Carried interest in the context of venture capitalist's business bad debt deduction.

AuthorKeller, Brian E.

In its March 2011 decision in Dagres, 136 T.C. No. 12 (2011), the Tax Court found that a venture capitalist's $3.6 million bad debt was incurred in connection with his carrying on a trade or business of managing venture capital funds and was fully deductible as an ordinary loss under Sec. 166(a). Contrary to the IRS's argument that the loan was personal and gave rise to a limited nonbusiness bad debt deduction (i.e., a capital loss), the Tax Court found evidence that the taxpayer engaged in venture capital funds management as a trade or business and that he made the loan in connection therewith.

Background

The organization at issue mirrors the typical private equity-venture capital structure. The entities consisted of venture capital funds, general partner limited liability companies (LLCs), and management companies. The venture capital funds were organized as typical limited partnerships, each with numerous limited partners and one general partner LLC. Each general partner LLC was responsible for the management and investment for its respective venture capital fund. Each LLC agreement provided for several types of members: member managers, special members, and limited members. The management companies (S corporations) provided services to assist the operation of the venture capital funds and the general partner LLCs.

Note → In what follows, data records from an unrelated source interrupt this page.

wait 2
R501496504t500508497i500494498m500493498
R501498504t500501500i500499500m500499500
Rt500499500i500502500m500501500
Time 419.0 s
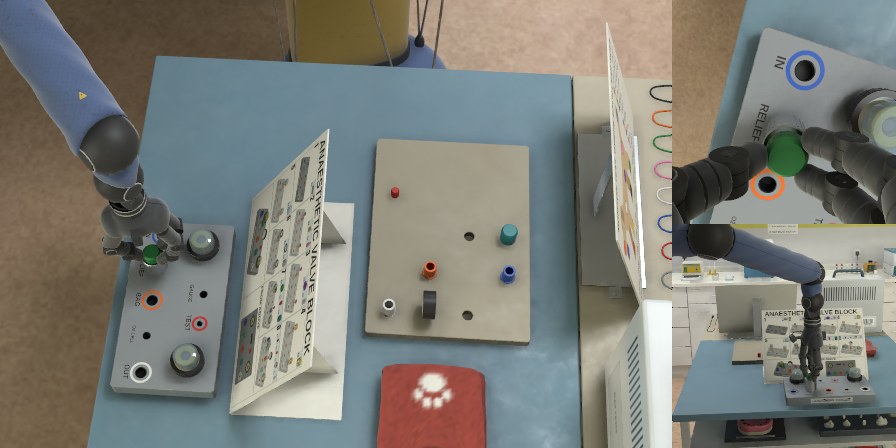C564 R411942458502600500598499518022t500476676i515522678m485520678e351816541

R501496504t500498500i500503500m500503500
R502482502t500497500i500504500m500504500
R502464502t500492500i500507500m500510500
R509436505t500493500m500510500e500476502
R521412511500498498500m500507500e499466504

Each general partner LLC was entitled to a fee from its respective venture capital fund for managing the fund and making its investments. The general partner LLC in turn entered into a service agreement with the management company whereby the management company's employees (including the taxpayer) performed the necessary work of actually managing and investing in exchange for an equivalent fee from the general partner LLC. Those fees were the source from which the management company paid salaries to its employees, including the taxpayer.

The venture capital funds had the usual characteristics of capital commitment and carried interest (carry). Limited partners contributed 99% of each fund's capital with the remaining 1 % committed from the general partner LLC. In addition, the general partner LLC was granted a 20% carry as the typical profits interest. Among other requirements, the limited partnership agreement of each venture capital fund required its general partner LLC to manage the fund's affairs in a manner to avoid engaging in the conduct of a trade or business for federal income tax purposes. It was agreed in this case...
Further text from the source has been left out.